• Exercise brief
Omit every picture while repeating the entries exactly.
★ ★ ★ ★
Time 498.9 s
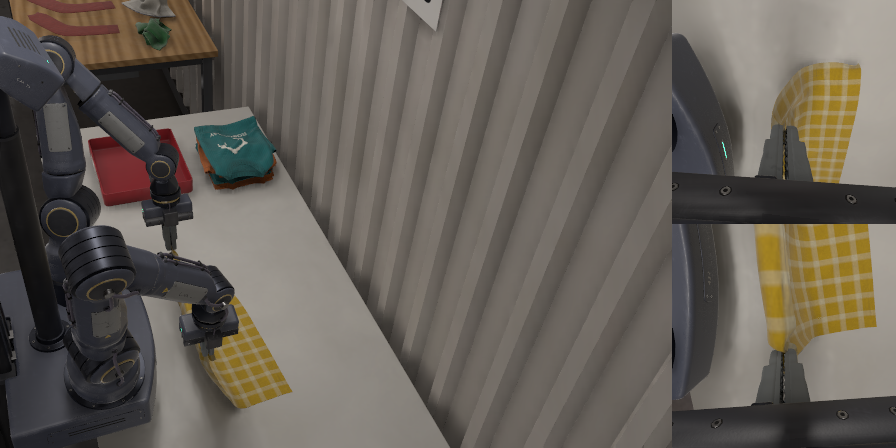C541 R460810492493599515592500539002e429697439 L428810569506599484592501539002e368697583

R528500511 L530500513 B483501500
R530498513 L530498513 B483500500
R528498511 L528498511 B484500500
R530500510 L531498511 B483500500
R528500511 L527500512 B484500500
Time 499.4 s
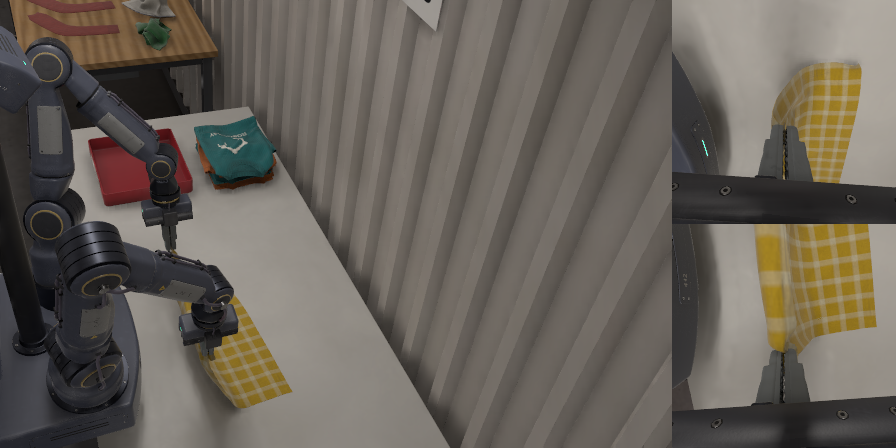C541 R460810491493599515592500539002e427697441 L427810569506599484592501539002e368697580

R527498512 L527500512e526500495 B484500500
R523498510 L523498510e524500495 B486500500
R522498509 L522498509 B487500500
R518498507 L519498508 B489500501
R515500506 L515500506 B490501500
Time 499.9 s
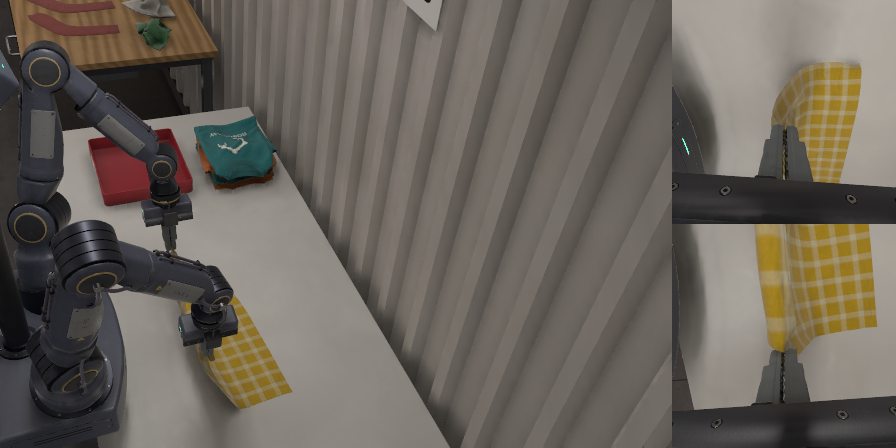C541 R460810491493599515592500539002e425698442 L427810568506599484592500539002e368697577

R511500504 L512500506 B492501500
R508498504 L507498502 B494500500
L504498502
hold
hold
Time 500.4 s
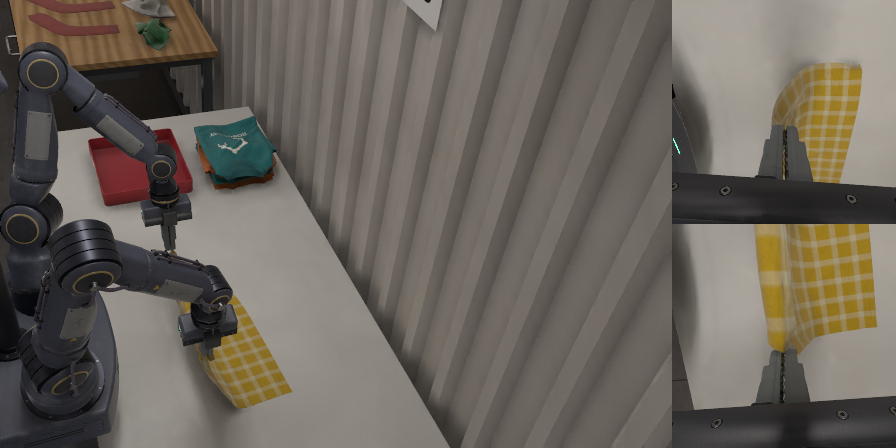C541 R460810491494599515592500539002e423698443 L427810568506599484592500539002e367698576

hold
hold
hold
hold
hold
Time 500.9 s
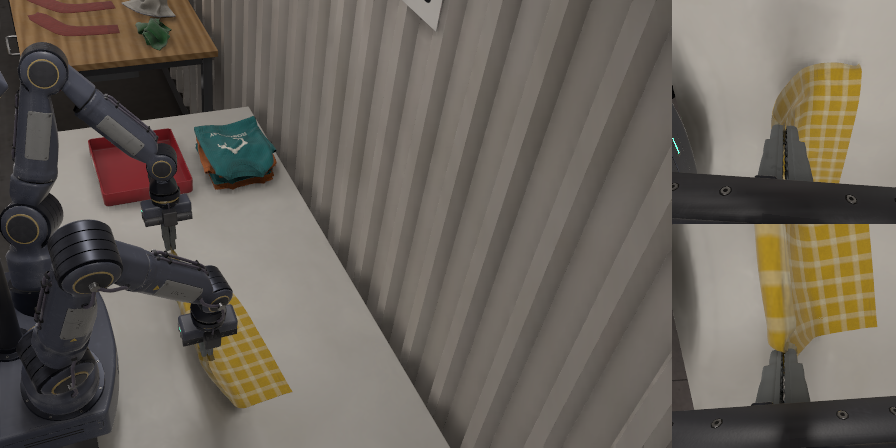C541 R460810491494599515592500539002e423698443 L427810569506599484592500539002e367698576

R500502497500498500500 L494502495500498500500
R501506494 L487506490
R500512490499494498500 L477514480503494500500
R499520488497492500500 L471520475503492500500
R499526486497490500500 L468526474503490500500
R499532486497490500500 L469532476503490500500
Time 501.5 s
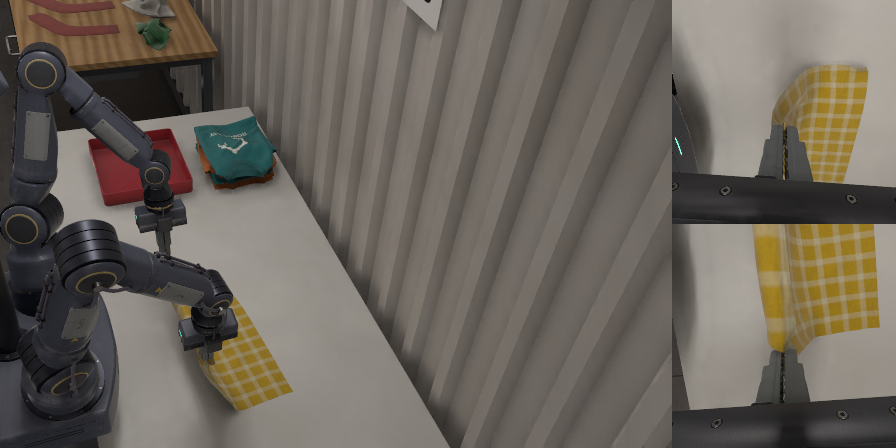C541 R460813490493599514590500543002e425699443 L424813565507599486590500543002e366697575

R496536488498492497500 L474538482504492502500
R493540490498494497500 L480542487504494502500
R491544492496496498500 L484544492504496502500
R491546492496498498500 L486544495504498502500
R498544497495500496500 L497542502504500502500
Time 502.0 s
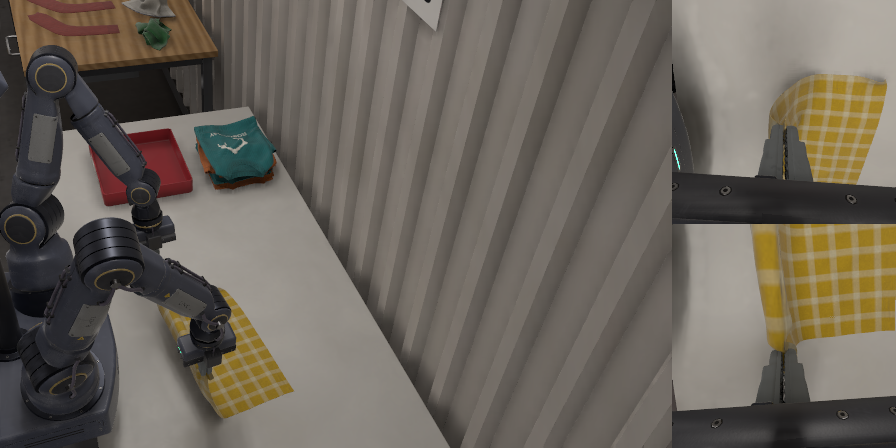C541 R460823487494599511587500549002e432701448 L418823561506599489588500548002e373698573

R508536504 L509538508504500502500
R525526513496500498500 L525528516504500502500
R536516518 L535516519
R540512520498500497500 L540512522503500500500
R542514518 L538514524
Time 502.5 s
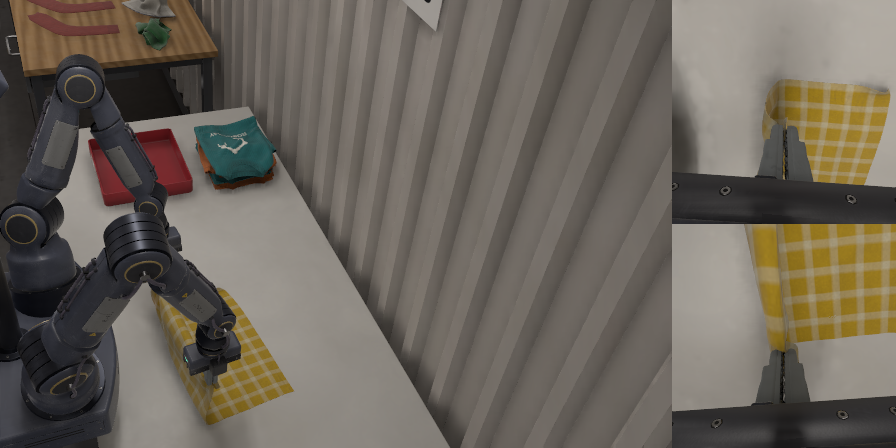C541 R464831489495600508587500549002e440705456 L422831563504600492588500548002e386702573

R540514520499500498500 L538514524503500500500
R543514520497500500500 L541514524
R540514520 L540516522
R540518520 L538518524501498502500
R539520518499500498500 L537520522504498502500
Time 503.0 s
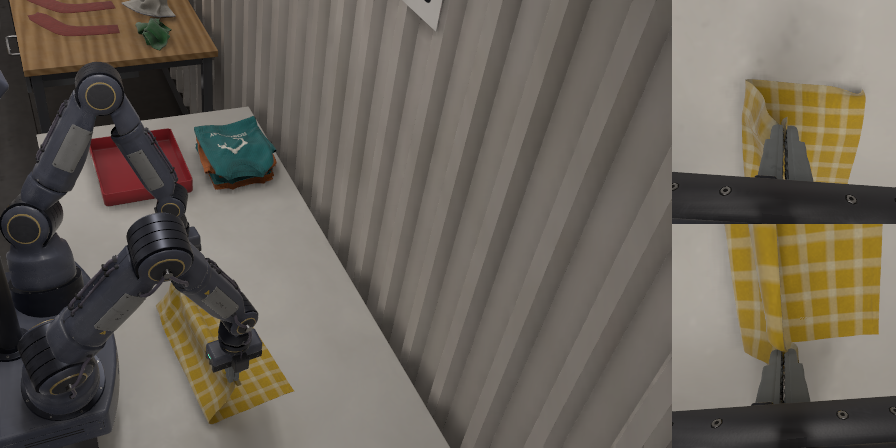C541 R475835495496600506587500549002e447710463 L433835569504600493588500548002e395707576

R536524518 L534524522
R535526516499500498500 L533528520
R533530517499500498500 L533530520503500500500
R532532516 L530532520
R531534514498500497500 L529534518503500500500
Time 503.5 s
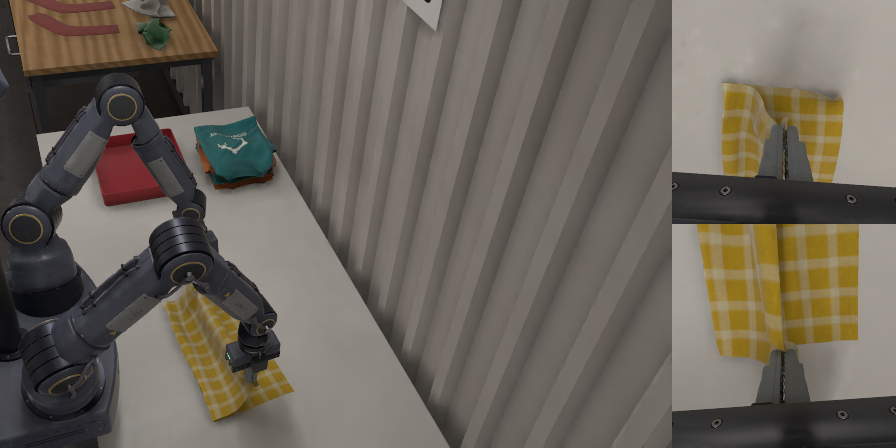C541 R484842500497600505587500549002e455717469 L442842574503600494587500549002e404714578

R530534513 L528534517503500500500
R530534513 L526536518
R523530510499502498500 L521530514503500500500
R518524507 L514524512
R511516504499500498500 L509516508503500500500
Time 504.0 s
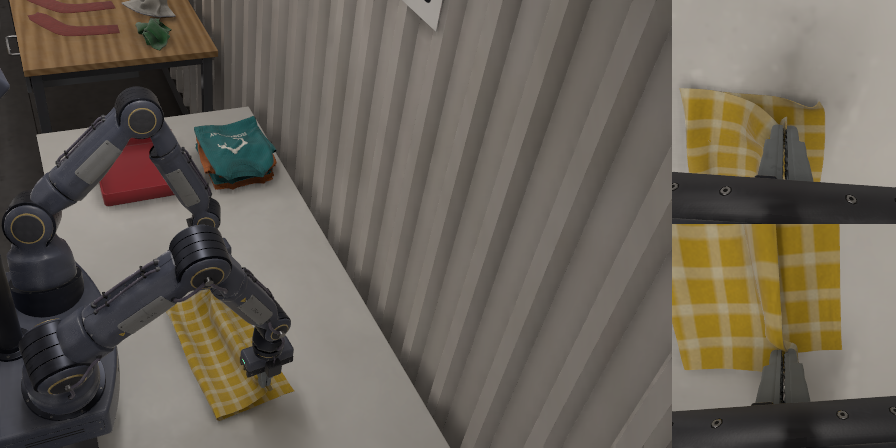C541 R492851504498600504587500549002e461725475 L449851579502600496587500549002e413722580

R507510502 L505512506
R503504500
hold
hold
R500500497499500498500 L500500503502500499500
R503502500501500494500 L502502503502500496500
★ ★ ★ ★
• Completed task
Time 498.9 s
C541 R460810492493599515592500539002e429697439 L428810569506599484592501539002e368697583

R528500511 L530500513 B483501500
R530498513 L530498513 B483500500
R528498511 L528498511 B484500500
R530500510 L531498511 B483500500
R528500511 L527500512 B484500500
Time 499.4 s
C541 R460810491493599515592500539002e427697441 L427810569506599484592501539002e368697580

R527498512 L527500512e526500495 B484500500
R523498510 L523498510e524500495 B486500500
R522498509 L522498509 B487500500
R518498507 L519498508 B489500501
R515500506 L515500506 B490501500
Time 499.9 s
C541 R460810491493599515592500539002e425698442 L427810568506599484592500539002e368697577

R511500504 L512500506 B492501500
R508498504 L507498502 B494500500
L504498502
hold
hold
Time 500.4 s
C541 R460810491494599515592500539002e423698443 L427810568506599484592500539002e367698576

hold
hold
hold
hold
hold
Time 500.9 s
C541 R460810491494599515592500539002e423698443 L427810569506599484592500539002e367698576

R500502497500498500500 L494502495500498500500
R501506494 L487506490
R500512490499494498500 L477514480503494500500
R499520488497492500500 L471520475503492500500
R499526486497490500500 L468526474503490500500
R499532486497490500500 L469532476503490500500
Time 501.5 s
C541 R460813490493599514590500543002e425699443 L424813565507599486590500543002e366697575

R496536488498492497500 L474538482504492502500
R493540490498494497500 L480542487504494502500
R491544492496496498500 L484544492504496502500
R491546492496498498500 L486544495504498502500
R498544497495500496500 L497542502504500502500
Time 502.0 s
C541 R460823487494599511587500549002e432701448 L418823561506599489588500548002e373698573

R508536504 L509538508504500502500
R525526513496500498500 L525528516504500502500
R536516518 L535516519
R540512520498500497500 L540512522503500500500
R542514518 L538514524
Time 502.5 s
C541 R464831489495600508587500549002e440705456 L422831563504600492588500548002e386702573

R540514520499500498500 L538514524503500500500
R543514520497500500500 L541514524
R540514520 L540516522
R540518520 L538518524501498502500
R539520518499500498500 L537520522504498502500
Time 503.0 s
C541 R475835495496600506587500549002e447710463 L433835569504600493588500548002e395707576

R536524518 L534524522
R535526516499500498500 L533528520
R533530517499500498500 L533530520503500500500
R532532516 L530532520
R531534514498500497500 L529534518503500500500
Time 503.5 s
C541 R484842500497600505587500549002e455717469 L442842574503600494587500549002e404714578

R530534513 L528534517503500500500
R530534513 L526536518
R523530510499502498500 L521530514503500500500
R518524507 L514524512
R511516504499500498500 L509516508503500500500
Time 504.0 s
C541 R492851504498600504587500549002e461725475 L449851579502600496587500549002e413722580

R507510502 L505512506
R503504500
hold
hold
R500500497499500498500 L500500503502500499500
R503502500501500494500 L502502503502500496500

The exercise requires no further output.